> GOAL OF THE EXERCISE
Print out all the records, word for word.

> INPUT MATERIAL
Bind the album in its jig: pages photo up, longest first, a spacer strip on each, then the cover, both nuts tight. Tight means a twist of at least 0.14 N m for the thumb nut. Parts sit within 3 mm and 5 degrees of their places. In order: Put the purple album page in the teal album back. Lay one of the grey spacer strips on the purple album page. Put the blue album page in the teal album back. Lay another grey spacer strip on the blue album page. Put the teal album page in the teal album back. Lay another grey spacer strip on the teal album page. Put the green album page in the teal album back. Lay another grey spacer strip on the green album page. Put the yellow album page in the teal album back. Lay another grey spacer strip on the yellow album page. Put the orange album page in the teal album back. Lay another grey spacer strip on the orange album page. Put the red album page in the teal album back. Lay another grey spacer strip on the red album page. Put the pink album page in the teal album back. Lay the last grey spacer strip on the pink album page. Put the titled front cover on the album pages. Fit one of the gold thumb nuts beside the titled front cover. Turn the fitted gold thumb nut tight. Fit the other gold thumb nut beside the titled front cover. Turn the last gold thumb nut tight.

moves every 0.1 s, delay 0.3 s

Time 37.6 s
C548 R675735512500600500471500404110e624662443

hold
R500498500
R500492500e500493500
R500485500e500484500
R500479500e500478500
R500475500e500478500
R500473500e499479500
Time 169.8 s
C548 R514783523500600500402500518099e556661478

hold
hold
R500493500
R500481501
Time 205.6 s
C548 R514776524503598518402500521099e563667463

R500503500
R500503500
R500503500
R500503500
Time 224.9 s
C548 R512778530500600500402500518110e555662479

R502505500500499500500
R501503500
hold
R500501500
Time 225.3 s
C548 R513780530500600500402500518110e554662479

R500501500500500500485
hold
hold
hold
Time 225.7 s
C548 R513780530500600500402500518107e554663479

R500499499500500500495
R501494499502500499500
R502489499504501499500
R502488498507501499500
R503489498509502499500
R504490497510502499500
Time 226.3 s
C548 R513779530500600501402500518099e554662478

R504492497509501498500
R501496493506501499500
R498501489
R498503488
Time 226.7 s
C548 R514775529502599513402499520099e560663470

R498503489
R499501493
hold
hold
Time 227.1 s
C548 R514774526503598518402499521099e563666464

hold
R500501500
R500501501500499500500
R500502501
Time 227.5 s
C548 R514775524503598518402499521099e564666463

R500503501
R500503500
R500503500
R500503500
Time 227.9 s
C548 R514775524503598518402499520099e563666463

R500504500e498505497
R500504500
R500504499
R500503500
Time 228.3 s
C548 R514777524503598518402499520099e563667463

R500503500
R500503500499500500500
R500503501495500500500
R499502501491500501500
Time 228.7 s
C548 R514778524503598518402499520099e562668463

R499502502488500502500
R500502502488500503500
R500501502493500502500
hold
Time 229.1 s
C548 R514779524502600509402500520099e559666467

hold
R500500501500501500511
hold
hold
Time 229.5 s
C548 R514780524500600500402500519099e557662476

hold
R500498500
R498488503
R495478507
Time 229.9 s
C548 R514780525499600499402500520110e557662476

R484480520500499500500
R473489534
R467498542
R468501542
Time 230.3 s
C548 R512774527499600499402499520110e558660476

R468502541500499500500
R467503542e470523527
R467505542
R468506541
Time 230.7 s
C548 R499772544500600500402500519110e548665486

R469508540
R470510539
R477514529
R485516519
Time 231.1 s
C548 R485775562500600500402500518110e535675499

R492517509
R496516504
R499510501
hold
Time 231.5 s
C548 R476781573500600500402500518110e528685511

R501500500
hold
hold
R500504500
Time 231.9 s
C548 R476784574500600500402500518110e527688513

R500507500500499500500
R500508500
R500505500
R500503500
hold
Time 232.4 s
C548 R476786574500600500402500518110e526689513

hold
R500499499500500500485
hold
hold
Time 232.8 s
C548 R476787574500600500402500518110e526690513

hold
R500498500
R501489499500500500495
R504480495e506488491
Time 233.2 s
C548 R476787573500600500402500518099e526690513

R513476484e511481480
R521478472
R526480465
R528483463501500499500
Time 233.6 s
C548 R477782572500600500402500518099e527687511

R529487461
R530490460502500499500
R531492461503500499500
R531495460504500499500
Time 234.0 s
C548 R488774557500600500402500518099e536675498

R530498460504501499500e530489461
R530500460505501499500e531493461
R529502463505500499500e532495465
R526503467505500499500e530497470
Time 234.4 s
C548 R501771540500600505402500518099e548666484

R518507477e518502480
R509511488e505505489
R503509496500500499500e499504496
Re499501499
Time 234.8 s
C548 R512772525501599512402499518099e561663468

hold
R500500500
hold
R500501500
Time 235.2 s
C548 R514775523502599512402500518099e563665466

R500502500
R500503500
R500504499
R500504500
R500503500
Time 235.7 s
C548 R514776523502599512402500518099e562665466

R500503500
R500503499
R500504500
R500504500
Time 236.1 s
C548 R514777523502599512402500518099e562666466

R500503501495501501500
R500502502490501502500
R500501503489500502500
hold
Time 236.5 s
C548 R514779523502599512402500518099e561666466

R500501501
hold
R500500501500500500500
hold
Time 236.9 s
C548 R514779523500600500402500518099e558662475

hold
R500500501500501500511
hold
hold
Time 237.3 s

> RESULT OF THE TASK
Bind the album in its jig: pages photo up, longest first, a spacer strip on each, then the cover, both nuts tight. Tight means a twist of at least 0.14 N m for the thumb nut. Parts sit within 3 mm and 5 degrees of their places. In order: Put the purple album page in the teal album back. Lay one of the grey spacer strips on the purple album page. Put the blue album page in the teal album back. Lay another grey spacer strip on the blue album page. Put the teal album page in the teal album back. Lay another grey spacer strip on the teal album page. Put the green album page in the teal album back. Lay another grey spacer strip on the green album page. Put the yellow album page in the teal album back. Lay another grey spacer strip on the yellow album page. Put the orange album page in the teal album back. Lay another grey spacer strip on the orange album page. Put the red album page in the teal album back. Lay another grey spacer strip on the red album page. Put the pink album page in the teal album back. Lay the last grey spacer strip on the pink album page. Put the titled front cover on the album pages. Fit one of the gold thumb nuts beside the titled front cover. Turn the fitted gold thumb nut tight. Fit the other gold thumb nut beside the titled front cover. Turn the last gold thumb nut tight.

moves every 0.1 s, delay 0.3 s

Time 37.6 s
C548 R675735512500600500471500404110e624662443

hold
R500498500
R500492500e500493500
R500485500e500484500
R500479500e500478500
R500475500e500478500
R500473500e499479500
Time 169.8 s
C548 R514783523500600500402500518099e556661478

hold
hold
R500493500
R500481501
Time 205.6 s
C548 R514776524503598518402500521099e563667463

R500503500
R500503500
R500503500
R500503500
Time 224.9 s
C548 R512778530500600500402500518110e555662479

R502505500500499500500
R501503500
hold
R500501500
Time 225.3 s
C548 R513780530500600500402500518110e554662479

R500501500500500500485
hold
hold
hold
Time 225.7 s
C548 R513780530500600500402500518107e554663479

R500499499500500500495
R501494499502500499500
R502489499504501499500
R502488498507501499500
R503489498509502499500
R504490497510502499500
Time 226.3 s
C548 R513779530500600501402500518099e554662478

R504492497509501498500
R501496493506501499500
R498501489
R498503488
Time 226.7 s
C548 R514775529502599513402499520099e560663470

R498503489
R499501493
hold
hold
Time 227.1 s
C548 R514774526503598518402499521099e563666464

hold
R500501500
R500501501500499500500
R500502501
Time 227.5 s
C548 R514775524503598518402499521099e564666463

R500503501
R500503500
R500503500
R500503500
Time 227.9 s
C548 R514775524503598518402499520099e563666463

R500504500e498505497
R500504500
R500504499
R500503500
Time 228.3 s
C548 R514777524503598518402499520099e563667463

R500503500
R500503500499500500500
R500503501495500500500
R499502501491500501500
Time 228.7 s
C548 R514778524503598518402499520099e562668463

R499502502488500502500
R500502502488500503500
R500501502493500502500
hold
Time 229.1 s
C548 R514779524502600509402500520099e559666467

hold
R500500501500501500511
hold
hold
Time 229.5 s
C548 R514780524500600500402500519099e557662476

hold
R500498500
R498488503
R495478507
Time 229.9 s
C548 R514780525499600499402500520110e557662476

R484480520500499500500
R473489534
R467498542
R468501542
Time 230.3 s
C548 R512774527499600499402499520110e558660476

R468502541500499500500
R467503542e470523527
R467505542
R468506541
Time 230.7 s
C548 R499772544500600500402500519110e548665486

R469508540
R470510539
R477514529
R485516519
Time 231.1 s
C548 R485775562500600500402500518110e535675499

R492517509
R496516504
R499510501
hold
Time 231.5 s
C548 R476781573500600500402500518110e528685511

R501500500
hold
hold
R500504500
Time 231.9 s
C548 R476784574500600500402500518110e527688513

R500507500500499500500
R500508500
R500505500
R500503500
hold
Time 232.4 s
C548 R476786574500600500402500518110e526689513

hold
R500499499500500500485
hold
hold
Time 232.8 s
C548 R476787574500600500402500518110e526690513

hold
R500498500
R501489499500500500495
R504480495e506488491
Time 233.2 s
C548 R476787573500600500402500518099e526690513

R513476484e511481480
R521478472
R526480465
R528483463501500499500
Time 233.6 s
C548 R477782572500600500402500518099e527687511

R529487461
R530490460502500499500
R531492461503500499500
R531495460504500499500
Time 234.0 s
C548 R488774557500600500402500518099e536675498

R530498460504501499500e530489461
R530500460505501499500e531493461
R529502463505500499500e532495465
R526503467505500499500e530497470
Time 234.4 s
C548 R501771540500600505402500518099e548666484

R518507477e518502480
R509511488e505505489
R503509496500500499500e499504496
Re499501499
Time 234.8 s
C548 R512772525501599512402499518099e561663468

hold
R500500500
hold
R500501500
Time 235.2 s
C548 R514775523502599512402500518099e563665466

R500502500
R500503500
R500504499
R500504500
R500503500
Time 235.7 s
C548 R514776523502599512402500518099e562665466

R500503500
R500503499
R500504500
R500504500
Time 236.1 s
C548 R514777523502599512402500518099e562666466

R500503501495501501500
R500502502490501502500
R500501503489500502500
hold
Time 236.5 s
C548 R514779523502599512402500518099e561666466

R500501501
hold
R500500501500500500500
hold
Time 236.9 s
C548 R514779523500600500402500518099e558662475

hold
R500500501500501500511
hold
hold
Time 237.3 s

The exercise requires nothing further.